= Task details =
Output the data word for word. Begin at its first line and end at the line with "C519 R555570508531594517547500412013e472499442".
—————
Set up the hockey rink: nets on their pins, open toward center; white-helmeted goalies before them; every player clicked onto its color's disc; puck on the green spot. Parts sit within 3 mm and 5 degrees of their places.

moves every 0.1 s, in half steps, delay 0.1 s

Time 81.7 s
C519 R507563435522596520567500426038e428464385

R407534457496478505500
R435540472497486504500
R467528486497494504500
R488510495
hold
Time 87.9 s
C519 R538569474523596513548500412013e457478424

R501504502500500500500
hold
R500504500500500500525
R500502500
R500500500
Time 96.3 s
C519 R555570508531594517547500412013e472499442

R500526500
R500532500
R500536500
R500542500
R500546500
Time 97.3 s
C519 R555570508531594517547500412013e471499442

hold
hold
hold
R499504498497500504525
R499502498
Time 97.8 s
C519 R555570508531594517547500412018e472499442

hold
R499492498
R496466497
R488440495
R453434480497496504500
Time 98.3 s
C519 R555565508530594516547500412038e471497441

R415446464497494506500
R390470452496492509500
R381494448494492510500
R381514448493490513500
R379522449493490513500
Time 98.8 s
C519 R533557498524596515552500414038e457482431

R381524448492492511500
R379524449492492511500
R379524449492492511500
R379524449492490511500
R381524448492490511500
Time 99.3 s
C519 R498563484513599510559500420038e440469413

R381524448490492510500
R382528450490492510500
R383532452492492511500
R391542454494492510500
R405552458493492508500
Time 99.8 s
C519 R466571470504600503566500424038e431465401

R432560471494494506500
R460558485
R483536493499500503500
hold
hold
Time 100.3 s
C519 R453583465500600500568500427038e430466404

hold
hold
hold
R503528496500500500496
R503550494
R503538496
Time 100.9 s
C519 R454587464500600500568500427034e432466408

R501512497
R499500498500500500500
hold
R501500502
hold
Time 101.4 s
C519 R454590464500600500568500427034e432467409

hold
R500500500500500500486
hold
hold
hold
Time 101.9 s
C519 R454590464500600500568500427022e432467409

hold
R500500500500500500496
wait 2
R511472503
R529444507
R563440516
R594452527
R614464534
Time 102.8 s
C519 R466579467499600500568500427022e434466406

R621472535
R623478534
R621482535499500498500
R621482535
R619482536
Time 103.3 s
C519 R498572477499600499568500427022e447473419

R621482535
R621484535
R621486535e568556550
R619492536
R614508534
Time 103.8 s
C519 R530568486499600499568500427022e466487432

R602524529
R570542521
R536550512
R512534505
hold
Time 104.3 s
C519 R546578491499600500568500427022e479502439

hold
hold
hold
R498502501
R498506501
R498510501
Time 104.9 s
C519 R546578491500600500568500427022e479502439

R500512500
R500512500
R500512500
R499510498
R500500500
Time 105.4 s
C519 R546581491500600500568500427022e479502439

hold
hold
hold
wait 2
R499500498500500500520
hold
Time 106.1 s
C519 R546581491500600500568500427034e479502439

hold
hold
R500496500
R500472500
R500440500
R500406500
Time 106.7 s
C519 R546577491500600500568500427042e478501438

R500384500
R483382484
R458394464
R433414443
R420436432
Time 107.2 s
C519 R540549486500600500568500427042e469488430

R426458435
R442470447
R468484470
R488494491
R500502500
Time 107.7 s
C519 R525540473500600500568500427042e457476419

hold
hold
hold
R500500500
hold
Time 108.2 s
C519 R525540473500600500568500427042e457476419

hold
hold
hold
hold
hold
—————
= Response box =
Set up the hockey rink: nets on their pins, open toward center; white-helmeted goalies before them; every player clicked onto its color's disc; puck on the green spot. Parts sit within 3 mm and 5 degrees of their places.

moves every 0.1 s, in half steps, delay 0.1 s

Time 81.7 s
C519 R507563435522596520567500426038e428464385

R407534457496478505500
R435540472497486504500
R467528486497494504500
R488510495
hold
Time 87.9 s
C519 R538569474523596513548500412013e457478424

R501504502500500500500
hold
R500504500500500500525
R500502500
R500500500
Time 96.3 s
C519 R555570508531594517547500412013e472499442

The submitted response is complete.